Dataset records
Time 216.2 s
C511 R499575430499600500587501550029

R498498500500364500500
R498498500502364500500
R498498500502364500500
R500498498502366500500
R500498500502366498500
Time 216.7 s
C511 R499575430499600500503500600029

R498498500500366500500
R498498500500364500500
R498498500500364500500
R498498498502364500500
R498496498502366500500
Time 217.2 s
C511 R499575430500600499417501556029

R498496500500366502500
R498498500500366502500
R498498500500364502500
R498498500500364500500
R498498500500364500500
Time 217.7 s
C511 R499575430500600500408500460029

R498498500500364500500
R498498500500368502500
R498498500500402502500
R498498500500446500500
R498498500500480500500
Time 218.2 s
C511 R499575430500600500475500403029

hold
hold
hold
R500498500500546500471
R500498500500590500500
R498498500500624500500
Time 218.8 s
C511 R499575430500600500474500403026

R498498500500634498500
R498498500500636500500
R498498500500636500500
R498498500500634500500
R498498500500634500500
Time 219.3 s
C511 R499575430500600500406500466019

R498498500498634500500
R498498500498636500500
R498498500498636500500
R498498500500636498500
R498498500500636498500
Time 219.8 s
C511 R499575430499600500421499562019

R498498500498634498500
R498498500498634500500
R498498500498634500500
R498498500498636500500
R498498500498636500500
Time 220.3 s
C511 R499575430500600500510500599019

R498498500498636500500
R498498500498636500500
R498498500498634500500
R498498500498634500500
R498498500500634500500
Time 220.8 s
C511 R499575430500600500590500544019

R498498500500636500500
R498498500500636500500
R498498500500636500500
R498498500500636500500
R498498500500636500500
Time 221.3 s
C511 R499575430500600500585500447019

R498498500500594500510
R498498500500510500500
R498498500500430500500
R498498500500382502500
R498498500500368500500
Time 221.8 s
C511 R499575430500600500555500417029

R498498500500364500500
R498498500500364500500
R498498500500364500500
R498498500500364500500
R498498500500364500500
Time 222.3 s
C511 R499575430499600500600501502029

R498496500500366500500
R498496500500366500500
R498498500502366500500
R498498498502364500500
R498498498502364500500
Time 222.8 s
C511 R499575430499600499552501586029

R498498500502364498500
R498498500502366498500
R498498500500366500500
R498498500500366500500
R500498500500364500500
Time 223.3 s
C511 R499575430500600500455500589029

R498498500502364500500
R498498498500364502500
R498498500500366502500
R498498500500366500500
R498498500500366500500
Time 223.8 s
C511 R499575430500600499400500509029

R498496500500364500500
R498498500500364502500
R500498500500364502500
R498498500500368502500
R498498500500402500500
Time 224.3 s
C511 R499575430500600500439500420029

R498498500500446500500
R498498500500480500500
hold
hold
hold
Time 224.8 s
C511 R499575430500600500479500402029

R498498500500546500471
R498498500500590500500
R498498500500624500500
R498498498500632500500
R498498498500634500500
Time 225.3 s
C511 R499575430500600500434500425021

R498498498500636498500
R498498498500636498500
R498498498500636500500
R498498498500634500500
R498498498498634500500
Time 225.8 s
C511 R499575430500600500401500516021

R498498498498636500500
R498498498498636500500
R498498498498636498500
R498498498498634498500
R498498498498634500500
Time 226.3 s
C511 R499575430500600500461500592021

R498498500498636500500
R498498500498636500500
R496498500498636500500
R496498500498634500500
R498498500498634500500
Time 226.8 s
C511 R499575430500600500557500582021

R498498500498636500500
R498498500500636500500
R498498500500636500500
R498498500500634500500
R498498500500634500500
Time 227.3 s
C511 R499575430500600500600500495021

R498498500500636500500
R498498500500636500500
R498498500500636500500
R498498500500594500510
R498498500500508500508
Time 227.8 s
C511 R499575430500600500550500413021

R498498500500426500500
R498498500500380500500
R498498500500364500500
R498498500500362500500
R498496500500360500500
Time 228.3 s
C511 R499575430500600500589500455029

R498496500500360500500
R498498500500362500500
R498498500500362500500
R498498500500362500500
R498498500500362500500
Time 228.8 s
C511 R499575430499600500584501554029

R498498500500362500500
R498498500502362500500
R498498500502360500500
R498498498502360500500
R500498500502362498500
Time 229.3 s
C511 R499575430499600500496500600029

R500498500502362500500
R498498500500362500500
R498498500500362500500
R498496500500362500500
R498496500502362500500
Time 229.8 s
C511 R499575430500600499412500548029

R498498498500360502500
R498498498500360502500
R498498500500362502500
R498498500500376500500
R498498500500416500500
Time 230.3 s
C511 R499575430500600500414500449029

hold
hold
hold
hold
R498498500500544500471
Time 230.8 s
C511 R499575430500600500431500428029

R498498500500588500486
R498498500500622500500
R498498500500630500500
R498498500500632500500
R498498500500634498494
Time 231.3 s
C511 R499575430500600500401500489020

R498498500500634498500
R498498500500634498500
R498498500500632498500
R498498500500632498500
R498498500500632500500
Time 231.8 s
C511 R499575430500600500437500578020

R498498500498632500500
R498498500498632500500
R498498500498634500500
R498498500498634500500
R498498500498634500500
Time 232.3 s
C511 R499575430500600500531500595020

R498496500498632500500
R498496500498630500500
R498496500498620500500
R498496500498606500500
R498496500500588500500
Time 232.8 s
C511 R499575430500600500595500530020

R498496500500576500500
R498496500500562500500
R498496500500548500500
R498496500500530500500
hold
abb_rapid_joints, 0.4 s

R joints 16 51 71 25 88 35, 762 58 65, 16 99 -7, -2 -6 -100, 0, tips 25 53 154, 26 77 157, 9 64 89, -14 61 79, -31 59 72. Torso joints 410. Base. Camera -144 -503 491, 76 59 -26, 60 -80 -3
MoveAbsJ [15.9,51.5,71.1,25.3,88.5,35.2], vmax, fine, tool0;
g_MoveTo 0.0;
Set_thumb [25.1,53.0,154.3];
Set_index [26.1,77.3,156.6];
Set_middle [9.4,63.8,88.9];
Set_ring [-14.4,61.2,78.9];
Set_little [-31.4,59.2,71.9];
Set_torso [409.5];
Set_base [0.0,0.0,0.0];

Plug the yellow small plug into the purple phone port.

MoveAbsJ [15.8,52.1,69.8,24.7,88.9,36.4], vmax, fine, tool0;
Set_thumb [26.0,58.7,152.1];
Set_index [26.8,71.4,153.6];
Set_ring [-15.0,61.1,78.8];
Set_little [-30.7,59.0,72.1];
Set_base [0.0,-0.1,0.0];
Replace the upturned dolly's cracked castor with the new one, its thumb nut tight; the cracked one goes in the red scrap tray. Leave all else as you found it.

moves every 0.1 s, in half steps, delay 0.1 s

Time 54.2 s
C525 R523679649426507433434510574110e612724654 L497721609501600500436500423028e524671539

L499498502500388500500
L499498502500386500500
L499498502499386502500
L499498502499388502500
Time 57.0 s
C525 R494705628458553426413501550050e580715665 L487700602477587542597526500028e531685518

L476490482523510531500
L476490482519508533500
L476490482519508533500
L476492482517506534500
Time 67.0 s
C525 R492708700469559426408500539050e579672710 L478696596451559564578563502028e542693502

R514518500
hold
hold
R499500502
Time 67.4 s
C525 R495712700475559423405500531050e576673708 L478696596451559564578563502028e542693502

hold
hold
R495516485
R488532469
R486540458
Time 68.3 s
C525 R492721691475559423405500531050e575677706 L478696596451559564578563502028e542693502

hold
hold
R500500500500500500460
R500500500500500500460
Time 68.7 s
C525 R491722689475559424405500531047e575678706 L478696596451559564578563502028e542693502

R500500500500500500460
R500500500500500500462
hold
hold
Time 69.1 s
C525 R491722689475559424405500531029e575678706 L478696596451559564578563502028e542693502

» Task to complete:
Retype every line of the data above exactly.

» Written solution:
Time 216.2 s
C511 R499575430499600500587501550029

R498498500500364500500
R498498500502364500500
R498498500502364500500
R500498498502366500500
R500498500502366498500
Time 216.7 s
C511 R499575430499600500503500600029

R498498500500366500500
R498498500500364500500
R498498500500364500500
R498498498502364500500
R498496498502366500500
Time 217.2 s
C511 R499575430500600499417501556029

R498496500500366502500
R498498500500366502500
R498498500500364502500
R498498500500364500500
R498498500500364500500
Time 217.7 s
C511 R499575430500600500408500460029

R498498500500364500500
R498498500500368502500
R498498500500402502500
R498498500500446500500
R498498500500480500500
Time 218.2 s
C511 R499575430500600500475500403029

hold
hold
hold
R500498500500546500471
R500498500500590500500
R498498500500624500500
Time 218.8 s
C511 R499575430500600500474500403026

R498498500500634498500
R498498500500636500500
R498498500500636500500
R498498500500634500500
R498498500500634500500
Time 219.3 s
C511 R499575430500600500406500466019

R498498500498634500500
R498498500498636500500
R498498500498636500500
R498498500500636498500
R498498500500636498500
Time 219.8 s
C511 R499575430499600500421499562019

R498498500498634498500
R498498500498634500500
R498498500498634500500
R498498500498636500500
R498498500498636500500
Time 220.3 s
C511 R499575430500600500510500599019

R498498500498636500500
R498498500498636500500
R498498500498634500500
R498498500498634500500
R498498500500634500500
Time 220.8 s
C511 R499575430500600500590500544019

R498498500500636500500
R498498500500636500500
R498498500500636500500
R498498500500636500500
R498498500500636500500
Time 221.3 s
C511 R499575430500600500585500447019

R498498500500594500510
R498498500500510500500
R498498500500430500500
R498498500500382502500
R498498500500368500500
Time 221.8 s
C511 R499575430500600500555500417029

R498498500500364500500
R498498500500364500500
R498498500500364500500
R498498500500364500500
R498498500500364500500
Time 222.3 s
C511 R499575430499600500600501502029

R498496500500366500500
R498496500500366500500
R498498500502366500500
R498498498502364500500
R498498498502364500500
Time 222.8 s
C511 R499575430499600499552501586029

R498498500502364498500
R498498500502366498500
R498498500500366500500
R498498500500366500500
R500498500500364500500
Time 223.3 s
C511 R499575430500600500455500589029

R498498500502364500500
R498498498500364502500
R498498500500366502500
R498498500500366500500
R498498500500366500500
Time 223.8 s
C511 R499575430500600499400500509029

R498496500500364500500
R498498500500364502500
R500498500500364502500
R498498500500368502500
R498498500500402500500
Time 224.3 s
C511 R499575430500600500439500420029

R498498500500446500500
R498498500500480500500
hold
hold
hold
Time 224.8 s
C511 R499575430500600500479500402029

R498498500500546500471
R498498500500590500500
R498498500500624500500
R498498498500632500500
R498498498500634500500
Time 225.3 s
C511 R499575430500600500434500425021

R498498498500636498500
R498498498500636498500
R498498498500636500500
R498498498500634500500
R498498498498634500500
Time 225.8 s
C511 R499575430500600500401500516021

R498498498498636500500
R498498498498636500500
R498498498498636498500
R498498498498634498500
R498498498498634500500
Time 226.3 s
C511 R499575430500600500461500592021

R498498500498636500500
R498498500498636500500
R496498500498636500500
R496498500498634500500
R498498500498634500500
Time 226.8 s
C511 R499575430500600500557500582021

R498498500498636500500
R498498500500636500500
R498498500500636500500
R498498500500634500500
R498498500500634500500
Time 227.3 s
C511 R499575430500600500600500495021

R498498500500636500500
R498498500500636500500
R498498500500636500500
R498498500500594500510
R498498500500508500508
Time 227.8 s
C511 R499575430500600500550500413021

R498498500500426500500
R498498500500380500500
R498498500500364500500
R498498500500362500500
R498496500500360500500
Time 228.3 s
C511 R499575430500600500589500455029

R498496500500360500500
R498498500500362500500
R498498500500362500500
R498498500500362500500
R498498500500362500500
Time 228.8 s
C511 R499575430499600500584501554029

R498498500500362500500
R498498500502362500500
R498498500502360500500
R498498498502360500500
R500498500502362498500
Time 229.3 s
C511 R499575430499600500496500600029

R500498500502362500500
R498498500500362500500
R498498500500362500500
R498496500500362500500
R498496500502362500500
Time 229.8 s
C511 R499575430500600499412500548029

R498498498500360502500
R498498498500360502500
R498498500500362502500
R498498500500376500500
R498498500500416500500
Time 230.3 s
C511 R499575430500600500414500449029

hold
hold
hold
hold
R498498500500544500471
Time 230.8 s
C511 R499575430500600500431500428029

R498498500500588500486
R498498500500622500500
R498498500500630500500
R498498500500632500500
R498498500500634498494
Time 231.3 s
C511 R499575430500600500401500489020

R498498500500634498500
R498498500500634498500
R498498500500632498500
R498498500500632498500
R498498500500632500500
Time 231.8 s
C511 R499575430500600500437500578020

R498498500498632500500
R498498500498632500500
R498498500498634500500
R498498500498634500500
R498498500498634500500
Time 232.3 s
C511 R499575430500600500531500595020

R498496500498632500500
R498496500498630500500
R498496500498620500500
R498496500498606500500
R498496500500588500500
Time 232.8 s
C511 R499575430500600500595500530020

R498496500500576500500
R498496500500562500500
R498496500500548500500
R498496500500530500500
hold
abb_rapid_joints, 0.4 s

R joints 16 51 71 25 88 35, 762 58 65, 16 99 -7, -2 -6 -100, 0, tips 25 53 154, 26 77 157, 9 64 89, -14 61 79, -31 59 72. Torso joints 410. Base. Camera -144 -503 491, 76 59 -26, 60 -80 -3
MoveAbsJ [15.9,51.5,71.1,25.3,88.5,35.2], vmax, fine, tool0;
g_MoveTo 0.0;
Set_thumb [25.1,53.0,154.3];
Set_index [26.1,77.3,156.6];
Set_middle [9.4,63.8,88.9];
Set_ring [-14.4,61.2,78.9];
Set_little [-31.4,59.2,71.9];
Set_torso [409.5];
Set_base [0.0,0.0,0.0];

Plug the yellow small plug into the purple phone port.

MoveAbsJ [15.8,52.1,69.8,24.7,88.9,36.4], vmax, fine, tool0;
Set_thumb [26.0,58.7,152.1];
Set_index [26.8,71.4,153.6];
Set_ring [-15.0,61.1,78.8];
Set_little [-30.7,59.0,72.1];
Set_base [0.0,-0.1,0.0];
Replace the upturned dolly's cracked castor with the new one, its thumb nut tight; the cracked one goes in the red scrap tray. Leave all else as you found it.

moves every 0.1 s, in half steps, delay 0.1 s

Time 54.2 s
C525 R523679649426507433434510574110e612724654 L497721609501600500436500423028e524671539

L499498502500388500500
L499498502500386500500
L499498502499386502500
L499498502499388502500
Time 57.0 s
C525 R494705628458553426413501550050e580715665 L487700602477587542597526500028e531685518

L476490482523510531500
L476490482519508533500
L476490482519508533500
L476492482517506534500
Time 67.0 s
C525 R492708700469559426408500539050e579672710 L478696596451559564578563502028e542693502

R514518500
hold
hold
R499500502
Time 67.4 s
C525 R495712700475559423405500531050e576673708 L478696596451559564578563502028e542693502

hold
hold
R495516485
R488532469
R486540458
Time 68.3 s
C525 R492721691475559423405500531050e575677706 L478696596451559564578563502028e542693502

hold
hold
R500500500500500500460
R500500500500500500460
Time 68.7 s
C525 R491722689475559424405500531047e575678706 L478696596451559564578563502028e542693502

R500500500500500500460
R500500500500500500462
hold
hold
Time 69.1 s
C525 R491722689475559424405500531029e575678706 L478696596451559564578563502028e542693502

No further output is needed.